3. CONCLUSION As this paper has outlined, digital visual design and visual design for digital networks are not necessarily the same. For graphic design practice, the shift towards the network brings with it much more fundamental changes than the introduction of the personal computer did. Whilst desktop publishing is a digital simulation of an analogue process, network computing and particularly Web 2.0 define an information space that is not easily explained with existing analogue metaphors. A highly connected digital world in which everyone is a reader and author at the same time is a totally different setting for visual design practice than the strictly hierarchical late print era. And accordingly the skill-set needed by the designer has changed. The visual designer in such an environment is a designer of templates and highly flexible modular building blocks. The designs have to provide enough leeway for the varying needs of the various actors involved, many of which take part in the design process despite a lack of formal education. Thus, the designer has
to familiarise himself with the fact that he has only limited control over the visual output. A similarly transforming experience for the visual design profession stems from the need to involve with new design tools and strategies in order to compete for attention in a highly competitive information environment. In order to face these challenges, designers will have to reflect on the changes that participative networks have brought with them. This refers particularly to those in the visual design community who still emphasise print traditions. Nevertheless several of the afore listed hypotheses can as easily be applied to other design disciplines. And last but not least, it is the task of design education to acknowledge the impact of networks on visual design practice in order to ensure that students are properly prepared.
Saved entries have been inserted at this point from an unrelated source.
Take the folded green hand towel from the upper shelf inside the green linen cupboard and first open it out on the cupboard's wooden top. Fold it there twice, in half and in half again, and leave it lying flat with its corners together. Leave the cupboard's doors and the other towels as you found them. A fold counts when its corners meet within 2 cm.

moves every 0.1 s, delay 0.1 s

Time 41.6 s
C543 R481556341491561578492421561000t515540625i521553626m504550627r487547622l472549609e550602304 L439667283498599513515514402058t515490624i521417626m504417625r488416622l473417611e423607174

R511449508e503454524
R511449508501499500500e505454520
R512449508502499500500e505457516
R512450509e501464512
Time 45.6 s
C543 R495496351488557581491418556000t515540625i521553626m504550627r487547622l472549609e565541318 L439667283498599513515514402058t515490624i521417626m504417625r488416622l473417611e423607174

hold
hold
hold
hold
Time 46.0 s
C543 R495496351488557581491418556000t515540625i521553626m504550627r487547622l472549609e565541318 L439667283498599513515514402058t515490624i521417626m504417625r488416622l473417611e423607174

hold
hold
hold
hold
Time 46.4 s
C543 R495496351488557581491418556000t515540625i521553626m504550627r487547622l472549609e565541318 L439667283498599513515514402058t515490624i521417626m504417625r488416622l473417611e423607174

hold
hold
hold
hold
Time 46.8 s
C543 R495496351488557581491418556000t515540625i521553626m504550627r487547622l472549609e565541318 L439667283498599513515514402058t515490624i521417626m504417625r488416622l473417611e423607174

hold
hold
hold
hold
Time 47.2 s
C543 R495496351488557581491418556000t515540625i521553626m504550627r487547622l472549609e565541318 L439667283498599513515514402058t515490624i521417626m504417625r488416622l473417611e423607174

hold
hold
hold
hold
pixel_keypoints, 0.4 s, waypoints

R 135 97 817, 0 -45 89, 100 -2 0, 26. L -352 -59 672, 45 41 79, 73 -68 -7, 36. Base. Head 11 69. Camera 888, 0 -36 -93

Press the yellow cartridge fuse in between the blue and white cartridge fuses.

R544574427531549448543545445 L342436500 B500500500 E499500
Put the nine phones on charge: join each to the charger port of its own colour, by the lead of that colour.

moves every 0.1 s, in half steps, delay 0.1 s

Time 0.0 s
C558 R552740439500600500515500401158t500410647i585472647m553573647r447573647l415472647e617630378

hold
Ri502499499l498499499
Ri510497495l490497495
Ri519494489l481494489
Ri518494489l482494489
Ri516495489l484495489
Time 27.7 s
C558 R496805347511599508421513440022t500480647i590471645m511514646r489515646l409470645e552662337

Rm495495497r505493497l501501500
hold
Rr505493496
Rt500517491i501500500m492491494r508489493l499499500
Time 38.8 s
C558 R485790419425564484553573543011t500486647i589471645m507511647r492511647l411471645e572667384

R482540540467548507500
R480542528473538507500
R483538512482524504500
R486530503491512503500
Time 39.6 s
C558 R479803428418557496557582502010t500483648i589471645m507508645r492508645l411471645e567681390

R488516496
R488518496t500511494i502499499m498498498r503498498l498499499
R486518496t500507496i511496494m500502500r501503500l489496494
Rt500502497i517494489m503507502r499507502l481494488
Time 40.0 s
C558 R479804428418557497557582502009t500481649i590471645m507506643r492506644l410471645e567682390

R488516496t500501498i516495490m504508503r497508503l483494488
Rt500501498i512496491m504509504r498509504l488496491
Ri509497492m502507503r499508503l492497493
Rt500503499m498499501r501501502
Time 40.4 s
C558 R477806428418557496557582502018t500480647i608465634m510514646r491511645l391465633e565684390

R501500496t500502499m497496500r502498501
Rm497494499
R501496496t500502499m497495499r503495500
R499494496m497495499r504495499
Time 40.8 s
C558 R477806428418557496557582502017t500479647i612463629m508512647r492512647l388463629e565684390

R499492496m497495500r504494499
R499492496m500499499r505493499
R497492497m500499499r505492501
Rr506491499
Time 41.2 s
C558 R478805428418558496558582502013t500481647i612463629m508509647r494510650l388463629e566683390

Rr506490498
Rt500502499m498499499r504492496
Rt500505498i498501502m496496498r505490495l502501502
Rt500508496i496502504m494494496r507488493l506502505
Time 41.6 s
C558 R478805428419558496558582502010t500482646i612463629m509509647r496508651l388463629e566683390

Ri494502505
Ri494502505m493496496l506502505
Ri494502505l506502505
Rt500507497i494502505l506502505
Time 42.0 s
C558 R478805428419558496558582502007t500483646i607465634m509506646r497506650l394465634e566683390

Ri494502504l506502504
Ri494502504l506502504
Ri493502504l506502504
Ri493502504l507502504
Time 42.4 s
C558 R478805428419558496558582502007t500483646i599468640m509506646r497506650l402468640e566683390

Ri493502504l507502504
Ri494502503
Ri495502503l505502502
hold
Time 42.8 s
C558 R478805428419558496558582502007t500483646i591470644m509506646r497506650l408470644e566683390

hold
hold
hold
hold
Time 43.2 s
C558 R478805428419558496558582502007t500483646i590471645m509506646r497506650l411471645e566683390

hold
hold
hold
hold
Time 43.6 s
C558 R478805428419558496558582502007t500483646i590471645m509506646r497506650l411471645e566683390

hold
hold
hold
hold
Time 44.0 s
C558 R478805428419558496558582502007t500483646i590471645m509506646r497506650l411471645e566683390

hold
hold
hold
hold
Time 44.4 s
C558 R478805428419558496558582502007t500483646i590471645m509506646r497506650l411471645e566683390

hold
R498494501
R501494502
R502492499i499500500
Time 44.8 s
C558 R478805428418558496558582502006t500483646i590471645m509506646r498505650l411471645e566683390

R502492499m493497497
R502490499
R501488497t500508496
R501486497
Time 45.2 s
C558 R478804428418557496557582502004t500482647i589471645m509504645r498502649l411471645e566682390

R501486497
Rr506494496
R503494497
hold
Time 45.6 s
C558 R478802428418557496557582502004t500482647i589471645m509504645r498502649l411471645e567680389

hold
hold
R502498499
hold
4. REFERENCES [1] McLuhan, M., (1962), The Gutenberg Galaxy. The making of typographic man, Routledge & Kegan Paul, London. [2] Wagner, O., (2008). ‘Paradigmenwechsel im Design?’, Oliver Wagners Agenturblog, available from http://www.agenturblog.de/2008-11/paradigmenwechsel-imdesign/ [accessed: 01 November 2009]. [3] Vogelsang, A., (2008), Hyper-Image Network? An investigation into the role of text and image in the design of hypertext networks with specific consideration of the World Wide Web, PhD Thesis, University of the Arts London, Central Saint Martins College. [4] Kay, A., (1990) ‘User interface: a personal view’, in: B. Laurel (ed.) The art of human-computer interface design, Addison-Wesley, New York. [5] Baur, R., (2008), Dés-/Orientation 1/, Lars Müller Publishers, Baden.